To respond to the public's demand for action, CMS, the government agency that runs Medicare, came up with pilot programs -- limited experiments -- to curb what the government pays especially for high-cost drugs like those for cancer, multiple sclerosis, and immune suppression for organ transplantation. It would also lower what seniors have to pay for the drugs. The Part B program accounts for slightly over $20 billion in payments, which is less than 5% of the estimated $457 billion the United States spends on all drugs.

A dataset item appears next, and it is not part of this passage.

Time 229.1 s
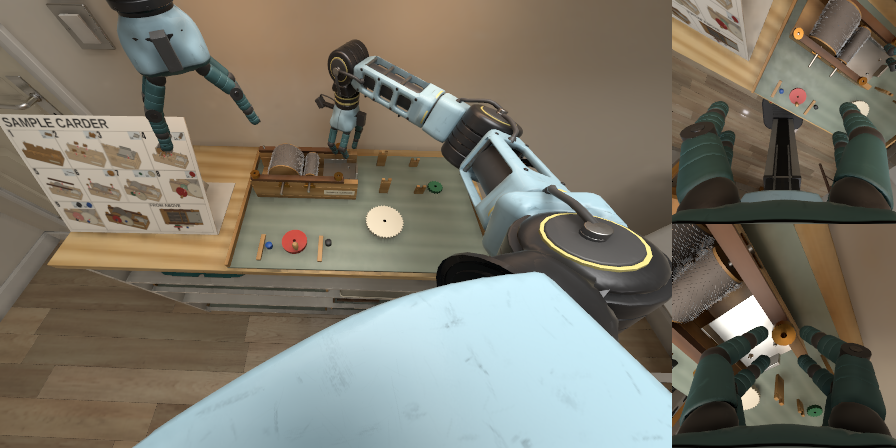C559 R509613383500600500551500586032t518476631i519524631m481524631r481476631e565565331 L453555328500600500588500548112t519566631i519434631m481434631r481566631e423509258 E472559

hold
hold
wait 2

Currently, for those part B drugs, doctors and hospitals are paid the average sales price (ASP) of a drug plus 6%. Just as a car salesman working on commission has an incentive to sell a Mercedes rather than a Fiat, the part B "plus 6%" payment formula encourages the use of high-cost drugs. For instance, an oncologist makes $600 for prescribing a $10,000 a month brand-name chemotherapy (like the drug Abraxane, for which the price tag exceeds $13,000) but makes only $6 for a $100 generic drug that is just as effective. You don't have to be rapacious scoundrels like the CEOs of Valiant and Turing Pharmaceuticals to be tempted to prescribe the $10,000 drug. Indeed, studies show that, in the aggregate, oncologists do succumb to these perverse incentives by prescribing more expensive drugs. This drives up Medicare spending and burdens millions of seniors with higher co-pays for their drugs.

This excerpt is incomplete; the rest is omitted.